I thought that the most important line in this week’s reading came when Marshall McLuhan said to Timothy Leary “You call yourself a philosopher, a reformer…but the key to your work is advertising” (152). Initially this statement comes off as ironic, due to the fact that Leary is attempting to lead a counterculture movement against advertising, where the main way that he must get this message out is through employing the techniques used by the major advertising corporations. However, when inspected even deeper, this statement also explains why the entire counterculture movement of the 1960’s, or really any counterculture movement against advertising, will ultimately fail.
As Wu lays out, in order for a movement to gain traction, it must be advertised to the masses, which he shows with Leary’s speech and catch phrase “Turn On, Tune In, Drop Out” (153). Other counterculture movements were using popular television shows or other mediums to grow their own platforms, such as The Beatles becoming famous through appearances on the Ed Sullivan Show. Because the need for mainstream media is so crucial in delivering messages to the general population, a movement to abandon the mainstream media can only become popular through usage of the mainstream media. This creates a cycle in which a movement becomes reliant on the specific platform that it is trying to denounce, breathing life back into that platform.
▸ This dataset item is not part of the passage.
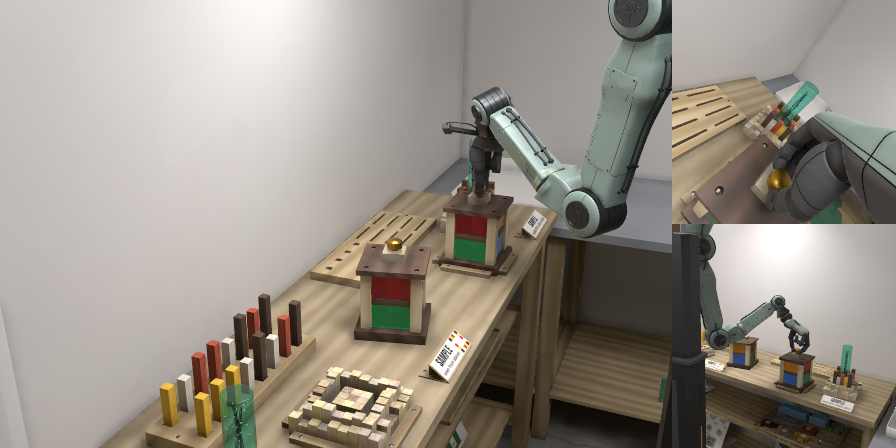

As Wu puts it, the world of advertising never died because during the 1960’s and 1970’s “most people simply did not stop watching television” (160). For this reason, the media/advertising businesses and the platforms that they use to spread their messages will never die, as they will continue to adapt and evolve due to peoples’ reliance on them as a means of communication with the outside world.
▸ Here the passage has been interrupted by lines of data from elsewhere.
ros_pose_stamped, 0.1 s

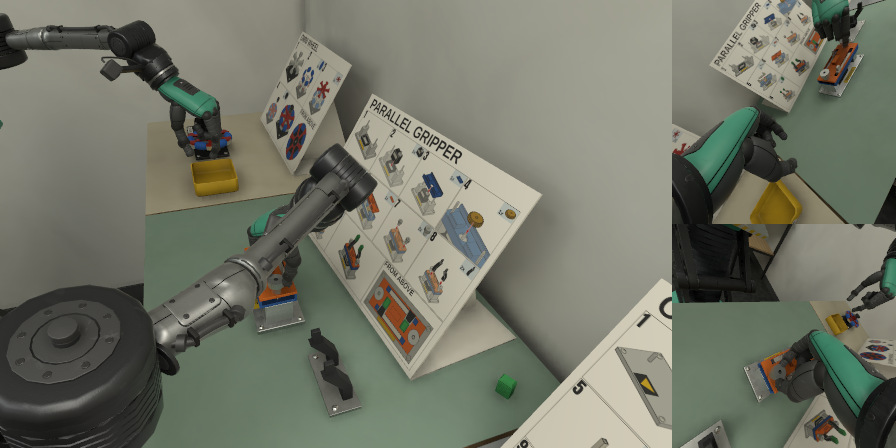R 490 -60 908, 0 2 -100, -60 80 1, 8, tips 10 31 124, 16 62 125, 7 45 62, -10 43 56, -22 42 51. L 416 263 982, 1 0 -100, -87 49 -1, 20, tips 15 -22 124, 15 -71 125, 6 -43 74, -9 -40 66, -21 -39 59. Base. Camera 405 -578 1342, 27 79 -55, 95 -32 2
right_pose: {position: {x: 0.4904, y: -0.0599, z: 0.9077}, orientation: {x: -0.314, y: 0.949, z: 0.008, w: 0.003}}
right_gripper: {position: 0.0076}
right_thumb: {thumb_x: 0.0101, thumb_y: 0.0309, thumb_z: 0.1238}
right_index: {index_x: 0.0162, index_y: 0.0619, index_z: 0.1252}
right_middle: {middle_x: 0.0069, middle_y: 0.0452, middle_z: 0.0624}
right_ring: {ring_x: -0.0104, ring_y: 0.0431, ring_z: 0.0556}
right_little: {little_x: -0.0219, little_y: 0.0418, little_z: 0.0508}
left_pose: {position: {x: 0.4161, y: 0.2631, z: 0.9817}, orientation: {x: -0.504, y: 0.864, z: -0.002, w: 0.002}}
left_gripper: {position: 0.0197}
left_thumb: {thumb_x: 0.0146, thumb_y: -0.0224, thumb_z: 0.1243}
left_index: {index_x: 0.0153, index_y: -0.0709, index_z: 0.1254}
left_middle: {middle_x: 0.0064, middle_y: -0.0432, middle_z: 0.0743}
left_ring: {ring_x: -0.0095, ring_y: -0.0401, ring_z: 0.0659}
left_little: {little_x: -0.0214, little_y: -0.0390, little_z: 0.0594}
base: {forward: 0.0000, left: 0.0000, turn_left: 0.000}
A thread that has emerged from this week’s reading is the intractable interplay of commercial and political interests that drive attention merchants of all stripes. The most striking illustration was Wu’s discussion of the Pepsi’s novel branding strategy. To summarize, Pepsi realized that it could not compete with Coca-Cola on the product level. So instead, Pepsi sold the lifestyle that surrounded the beverage – one that was young, rebellious, and counter-cultural. Wu recounts an ad in which a “young woman wearing a sequined dress dances through a night in New York punctuated by abrupt flashes of lights and sound, resembling an LSD trip, with an occasional Pepsi logo thrown in…here was consumption coaxed with an anti-consumerist ethos” (158-159). Pepsi’s use of counterculture of the late 1960s is eerily reminiscent of the company’s recent ad flop featuring Kendall Jenner at what appeared to be a Black Lives Matter protest. The April 2017 riff on the 1960s strategy stank of hollow commodification and fooled no one. Clever memes were spun out across social media, chief among them, a photo of Martin Luther King Jr being beat by police at a protest, with the caption “if only he had a Pepsi.” The ad was swiftly removed. I raise this contemporary analog not only for its substantive resemblance, but also for the question both incidents raise: is liberation just another commodity? Can political movements be distilled, packaged and sold? If yes, perhaps it simply means that the movement has reached the mainstream, which itself is not a bad thing. But when said movement loses its political agenda it ceases to be a force of social transformation and becomes a mere vehicle of capitalistic ends. This, to me, lends tangible urgency to Marcuse’s warning that “‘Liberty can be made into a powerful instrument of domination’” (60).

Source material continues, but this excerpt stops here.